On 5/26/2021 19:22, Chris Johns wrote:
On 27/5/21 12:06 pm, Joel Sherrill wrote:
On Wed, May 26, 2021, 7:03 PM Chris Johns <chr...@rtems.org
<mailto:chr...@rtems.org>> wrote:

     On 26/5/21 1:52 am, Kinsey Moore wrote:
     > The minimum.exe test case is expected to fail as an "invalid" test in
     > the tester since it is completely stripped down and does not output the
     > normal test header and footer. When fatal error detection support was
     > added, this caught minimum.exe and started flagging it as "fatal"
     > instead of "invalid". The special-case detection of minimum.exe only
     > matched on "invalid" results and not "fatal" results and so began
     > flagging minimum.exe as an actual failure.>
     > This change adds the special-case handling to the "fatal" test state
     > handling.

     Is this the right solution?

     Is minimum.exe suppose to run and not fail? It would seem easy to make a
     minimum.exe with nothing in it, ie minimal, that seems to pass. It would 
make
     great marketing material.

     What happens if minimum fails? I feel minimum needs to be able to run and 
not
     fail to be a valid minimum.


It is an empty thread body that doesn't print. I suppose we could add
rtems_shutdown_executive(0) if that helps
What if the work to make it small removes something that is needed? Is minimum
suppose to be run and if it is how do we know it was successfull?

My point is about the purpose of minimum. If we can never tell a run failed
should it be run? If we cannot tell then excluding it as a test to run for all
BSPs may be a simpler option that this change.

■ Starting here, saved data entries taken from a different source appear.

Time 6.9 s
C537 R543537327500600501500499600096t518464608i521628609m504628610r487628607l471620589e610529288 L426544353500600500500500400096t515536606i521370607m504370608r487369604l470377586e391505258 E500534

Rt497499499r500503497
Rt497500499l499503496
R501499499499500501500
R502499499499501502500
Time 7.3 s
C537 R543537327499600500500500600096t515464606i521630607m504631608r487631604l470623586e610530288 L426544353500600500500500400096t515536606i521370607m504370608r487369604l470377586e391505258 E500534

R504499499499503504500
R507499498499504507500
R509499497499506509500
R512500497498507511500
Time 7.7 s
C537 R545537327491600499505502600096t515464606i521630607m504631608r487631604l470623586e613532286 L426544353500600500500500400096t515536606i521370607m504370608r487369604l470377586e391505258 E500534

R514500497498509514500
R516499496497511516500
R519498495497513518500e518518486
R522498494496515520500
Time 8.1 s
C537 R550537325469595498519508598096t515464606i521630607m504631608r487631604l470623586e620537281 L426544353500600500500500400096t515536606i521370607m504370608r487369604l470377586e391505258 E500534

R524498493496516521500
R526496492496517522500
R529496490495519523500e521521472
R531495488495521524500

hello.exe already provides a minimum test case for something that can be verified to be functional, so I'd lean toward excluding minimum.exe from test runs of all BSPs. If minimum.exe is kept in, it needs its expected test state to be set to fatal-error by default for all BSPs. Unfortunately, fatal-error is currently bundled in as a more generic failure when being reported.